On Monday, Joey tries to get a hold of Cole to see how he’s doing but nobody answers, so he just leaves a message. Then he makes a call to his mother in Lodi, just to check in. She tells him she’s seen Cole, Katelyn, and Claire in the neighborhood. Katelyn seems to be up and about okay since her hospital ordeal. Did he know Cole started working for Patrick on the plumber’s truck? He’s coming over later to check on that leak by the washing machine.

“Patrick’s been hounding him to come work for him for years,” Joey explains to us. “He was going to buckle sooner or later. Plus he can get in the union.”

“That’s one hell of a commute from New Brunswick,” Travis says.

“Yeah, he’ll probably end up moving back,” Joey says, glancing my way, but my eyes are fixed out the window. I should have guessed Joey would have picked up on Cole’s plans, even if Cole didn’t come out and tell him.

“What will you do for a roommate?” Emmy says. “What about our band cave, dude?”

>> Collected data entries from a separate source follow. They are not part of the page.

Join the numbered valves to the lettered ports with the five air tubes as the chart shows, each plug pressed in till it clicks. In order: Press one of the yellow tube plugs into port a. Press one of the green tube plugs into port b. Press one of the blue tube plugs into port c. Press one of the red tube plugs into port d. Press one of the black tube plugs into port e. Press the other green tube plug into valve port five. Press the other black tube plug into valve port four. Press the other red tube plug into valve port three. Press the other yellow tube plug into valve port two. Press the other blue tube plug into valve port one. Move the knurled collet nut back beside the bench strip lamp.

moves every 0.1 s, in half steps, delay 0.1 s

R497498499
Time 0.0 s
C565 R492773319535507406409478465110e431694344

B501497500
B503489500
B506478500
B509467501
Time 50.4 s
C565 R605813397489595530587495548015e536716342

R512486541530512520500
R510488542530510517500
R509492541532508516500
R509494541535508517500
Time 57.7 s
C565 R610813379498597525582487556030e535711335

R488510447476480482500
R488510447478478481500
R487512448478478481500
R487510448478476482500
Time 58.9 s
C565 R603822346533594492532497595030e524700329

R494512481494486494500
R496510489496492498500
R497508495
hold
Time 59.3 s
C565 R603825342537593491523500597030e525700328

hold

“We’ll figure something out,” Joey says. “We’ll cross that bridge when we get to it.”

***

Tuesday, August 29, 1995

Richie’s Pacific Grill, Richmond, VA

With Crown the Robin, Chimp Cringle, Crypt Whores

Soft Tour—Day 20

By Tuesday we’ve crossed the bridge back into Virginia to play in Richmond with Chimp Cringle and Crypt Whores again. Being reunited with them is like seeing long, lost family after all the different places we’ve been and people we’ve met. They bring a bunch of their friends out, too—including Little Lauren Hutton. Joey is so relieved when she explains that she had to get to work that morning and that she’d left her number on the bureau before she left. She even writes it across his palm in Sharpie so he won’t lose it this time.

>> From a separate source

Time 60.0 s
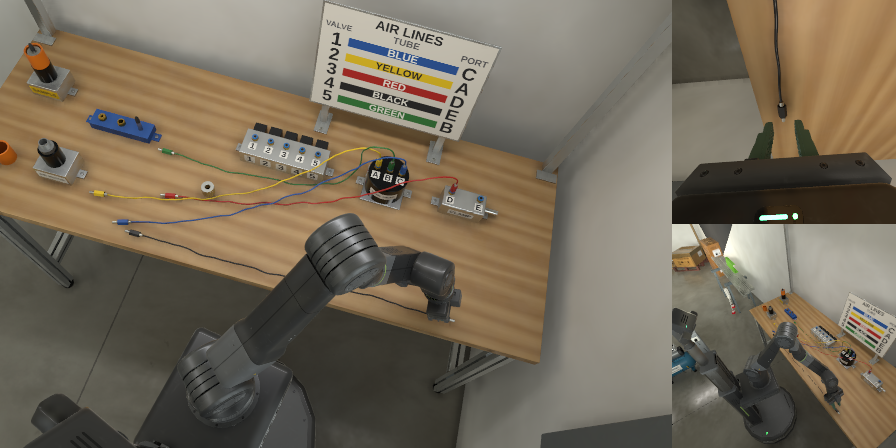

I still feel shaky as hell getting up on the stage, but I’m getting better at it. No dry heaves tonight, just a little queasiness before we play. With a couple more shows under my belt, my hands are beginning to feel better, too. I have the pedal changes down. But I hate to admit I don’t love playing bass for Soft. I can’t get into their music the same way from up here. My playing is improving, and we sound better than we did at the Caledonia, but not better enough, and I just can’t figure out why. The songs aren’t so difficult for me now. They’re not perfect yet, but that’s not the real issue. The real issue is I’m not feeling it. I have to get over this if I’m going to play Maxwell’s in front of Matador, because if Matador pans Soft, word will spread and it will be a lot harder for them to get picked up by another label at that level. Jason said as much.

We’re in the middle of playing “Loud Is How I Love You” when it occurs to me that every time I’m on stage playing Cole’s bass, I feel exactly the way I felt when we broke up in Atlanta. That’s why I can’t get into the music—I don’t want to feel close to him, and this bass, these songs? They’re like a direct channel to that boy’s soul. My anger is this thick, glass wall, protecting me from going there.

When I realize that, I force myself to think of something good about Cole instead. So as painful as it is, I think about that night with him in Tinglewood, and how excited he was looking at the tree carvings. I think about how he kissed me and teased me about my lip gloss. I’m banging out the chorus of “Loud” and thinking about him bare and frantic inside of me, and how when it was over he teased me about babies and a house in north Jersey and how close I felt to him then. It’s a knife to the gut to think of all that, but when I do, the glass wall shatters and now I fucking bring it. My head is moving, my legs are moving with Joey’s kick drum. I look up and see Travis and Emmy grinning at me. Obviously, they feel the difference in my playing. “Fuck yeah, Sunshine!” Emmy yells across the stage, and now I’ve arrived. Fucking finally. Our eyes lock while we’re syncing up on this sweet riff and she puts her forehead right to mine as we rock the chorus. I feel it all the way through my body. It’s good now.

Maybe even good enough for Matador.

***

We stay at Chimp Cringle’s barn again, and when we arrive at two a.m. I just want to lock myself in the bathroom because being here reminds me of Cole. I haven’t been able to reconstruct that wall around my heart and now I miss him more than ever. It hurts and I hate him for making me feel like a fucking goddess, but never taking me seriously as a girlfriend.